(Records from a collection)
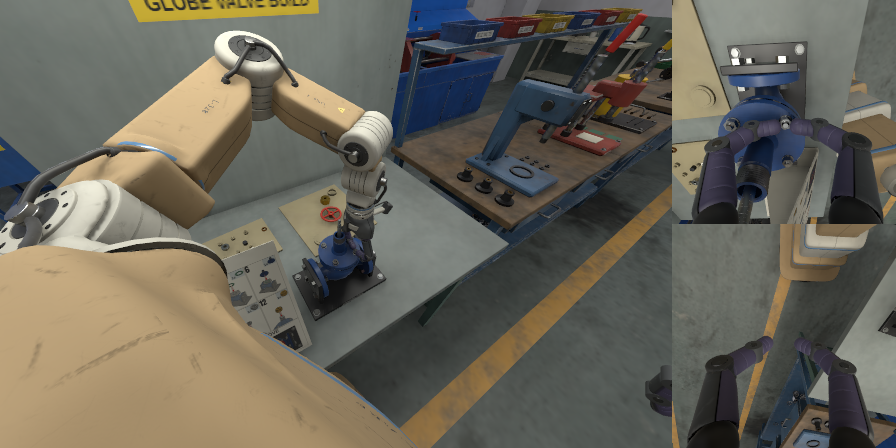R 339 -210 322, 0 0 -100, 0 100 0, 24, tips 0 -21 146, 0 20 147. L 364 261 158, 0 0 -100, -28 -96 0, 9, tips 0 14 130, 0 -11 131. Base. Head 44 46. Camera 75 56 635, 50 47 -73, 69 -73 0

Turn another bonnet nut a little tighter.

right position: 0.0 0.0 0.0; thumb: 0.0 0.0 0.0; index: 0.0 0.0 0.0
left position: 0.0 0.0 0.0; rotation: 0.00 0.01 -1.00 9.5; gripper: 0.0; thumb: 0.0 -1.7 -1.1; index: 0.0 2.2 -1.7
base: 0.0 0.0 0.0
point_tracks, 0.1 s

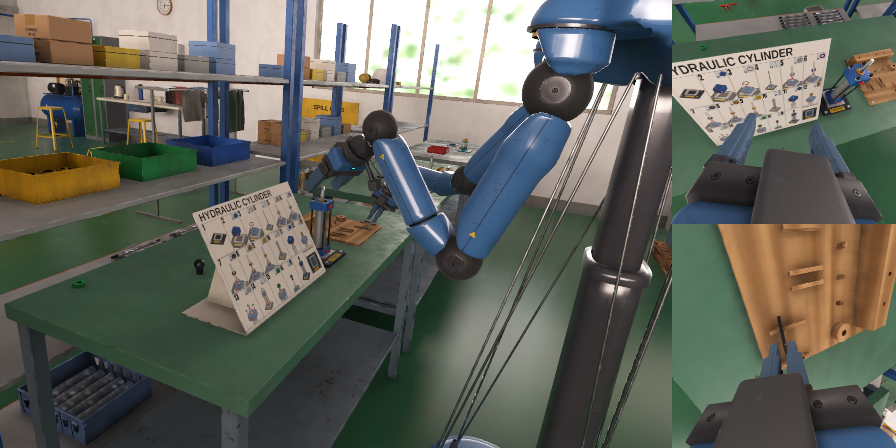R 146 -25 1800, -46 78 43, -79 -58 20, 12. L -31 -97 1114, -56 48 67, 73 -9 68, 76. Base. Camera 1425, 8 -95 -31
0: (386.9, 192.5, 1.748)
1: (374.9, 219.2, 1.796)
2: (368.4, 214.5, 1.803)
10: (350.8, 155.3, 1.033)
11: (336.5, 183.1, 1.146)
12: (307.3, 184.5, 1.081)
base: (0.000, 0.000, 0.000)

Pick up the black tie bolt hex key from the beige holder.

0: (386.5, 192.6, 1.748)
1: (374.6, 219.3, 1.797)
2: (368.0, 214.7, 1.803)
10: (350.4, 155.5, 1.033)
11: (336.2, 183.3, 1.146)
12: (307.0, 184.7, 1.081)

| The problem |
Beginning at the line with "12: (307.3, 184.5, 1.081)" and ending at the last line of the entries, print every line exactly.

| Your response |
12: (307.3, 184.5, 1.081)
base: (0.000, 0.000, 0.000)

Pick up the black tie bolt hex key from the beige holder.

0: (386.5, 192.6, 1.748)
1: (374.6, 219.3, 1.797)
2: (368.0, 214.7, 1.803)
10: (350.4, 155.5, 1.033)
11: (336.2, 183.3, 1.146)
12: (307.0, 184.7, 1.081)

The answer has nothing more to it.